All of this, really, goes to the heart of RTE’s mandate and its claimed reason for existence: That it is a public service broadcaster that produces content in Ireland that commercial entities simply would not. We are compelled by law to fund RTE with a television licence fee in part because we are supposed to subsidise it for producing content that would not be commercially successful, but is nonetheless of public importance.
Like, you know, election coverage.
Yet, in these elections, RTE is essentially pleading a pragmatic case: That it would not be possible to accommodate, in the case of Ireland South, 23 candidates and give them equal time. Therefore it must use some criteria, it pleads, to narrow down the field.
Conveniently enough, those criteria explicitly favour parties that have won elections in the past: So if you are a sitting TD or MEP, you get into a debate (this is why Peadar Toibin and Michael McNamara and Brid Smith make the grade) but if you’re a new party with multiple TDs you do not, which is why Independent Ireland are excluded. Saoirse McHugh and Peter Casey made the debate because they achieved a certain level of support in the last election for these seats.

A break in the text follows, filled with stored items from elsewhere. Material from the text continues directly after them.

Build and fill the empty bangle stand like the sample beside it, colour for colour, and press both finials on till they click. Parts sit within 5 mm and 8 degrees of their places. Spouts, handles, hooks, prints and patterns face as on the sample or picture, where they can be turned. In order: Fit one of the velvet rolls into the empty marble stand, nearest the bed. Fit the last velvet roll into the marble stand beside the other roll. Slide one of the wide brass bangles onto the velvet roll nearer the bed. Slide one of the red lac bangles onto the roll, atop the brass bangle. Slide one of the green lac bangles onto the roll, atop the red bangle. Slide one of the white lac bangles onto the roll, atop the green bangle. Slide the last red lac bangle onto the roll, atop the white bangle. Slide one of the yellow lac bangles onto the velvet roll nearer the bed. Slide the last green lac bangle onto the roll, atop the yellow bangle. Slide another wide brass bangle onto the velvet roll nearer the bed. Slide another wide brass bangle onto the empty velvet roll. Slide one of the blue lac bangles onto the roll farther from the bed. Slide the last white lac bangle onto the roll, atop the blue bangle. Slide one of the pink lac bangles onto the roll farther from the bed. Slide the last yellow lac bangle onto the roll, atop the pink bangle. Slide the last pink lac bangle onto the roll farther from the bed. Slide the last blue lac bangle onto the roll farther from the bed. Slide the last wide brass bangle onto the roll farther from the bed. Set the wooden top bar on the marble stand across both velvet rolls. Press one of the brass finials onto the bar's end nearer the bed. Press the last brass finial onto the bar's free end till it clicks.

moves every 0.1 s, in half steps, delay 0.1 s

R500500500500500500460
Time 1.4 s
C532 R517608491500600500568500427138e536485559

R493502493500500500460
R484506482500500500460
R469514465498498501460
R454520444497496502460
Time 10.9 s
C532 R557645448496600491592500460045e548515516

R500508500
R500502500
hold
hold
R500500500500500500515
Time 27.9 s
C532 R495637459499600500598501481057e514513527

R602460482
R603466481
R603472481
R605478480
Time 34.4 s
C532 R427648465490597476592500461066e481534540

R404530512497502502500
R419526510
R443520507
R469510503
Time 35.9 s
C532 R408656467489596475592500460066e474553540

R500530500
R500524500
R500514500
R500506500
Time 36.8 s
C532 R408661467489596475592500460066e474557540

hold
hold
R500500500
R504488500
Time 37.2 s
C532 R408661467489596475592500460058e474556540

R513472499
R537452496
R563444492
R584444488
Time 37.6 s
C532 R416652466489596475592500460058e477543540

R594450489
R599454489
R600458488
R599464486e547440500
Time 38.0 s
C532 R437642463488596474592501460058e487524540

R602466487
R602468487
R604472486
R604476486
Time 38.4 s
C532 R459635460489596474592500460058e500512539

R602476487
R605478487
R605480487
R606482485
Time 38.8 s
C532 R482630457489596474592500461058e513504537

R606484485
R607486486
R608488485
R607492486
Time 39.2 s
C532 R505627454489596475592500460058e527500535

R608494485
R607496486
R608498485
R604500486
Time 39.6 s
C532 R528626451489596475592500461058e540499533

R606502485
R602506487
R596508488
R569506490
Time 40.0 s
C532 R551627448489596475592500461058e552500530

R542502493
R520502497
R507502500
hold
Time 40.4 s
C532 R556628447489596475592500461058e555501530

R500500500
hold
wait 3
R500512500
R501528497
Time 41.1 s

In other words, RTE’s criteria for coverage come down to a single sentence: If you’ve done well in elections in the past, you are in. If you have not, you are out.
This, of course, misses the entire point of having elections: Elections exist to provide the public with an opportunity to change the direction of the country by reversing the results of previous elections. If, as the national broadcaster, you are excluding new voices from the debate, you are de-facto interfering in the election by declining to make the public equally aware of all their potential choices.
If there is any case to be made for RTE’s existence, then this is what it should be for: Bigger parties and incumbents are already massively advantaged in the election by virtue of their vastly superior funding and established networks of supporters. This advantage is incredibly hard to overcome, which is why all the enthusiasm in the world won’t get John Waters more votes than, say, Maria Walsh next Friday. In campaigning terms, the likes of Mr. Waters will never be fighting with the same resources as Ms Walsh.
Where they should be equal, however, is on the taxpayer funded national public service broadcaster.
What is the point of that broadcaster if it cannot serve the public – and those members of the public offering themselves for public service – by giving all candidates equal time? Why should the public subsidise what is, in effect, the open exercising of RTE’s political bias?
A commercial channel might decide, in the interests of advertisers, to curtail its political coverage and thus pick and choose the candidates it gives airtime to. A publicly funded channel, on the other hand, should not have that luxury.
The end result is that many candidates in this election are running with a dual handicap: Not only are they underfunded compared to the competition, but the one publicly funded platform that is supposed to provide impartial information to the public is declining to even give them an opportunity to introduce themselves to the voters.
What, exactly, is the point of the television licence, if RTE is not going to behave any differently from the commercial stations that don’t receive a penny in public funding? And who is it serving – the public? Or perhaps the political parties already in power that control its purse strings?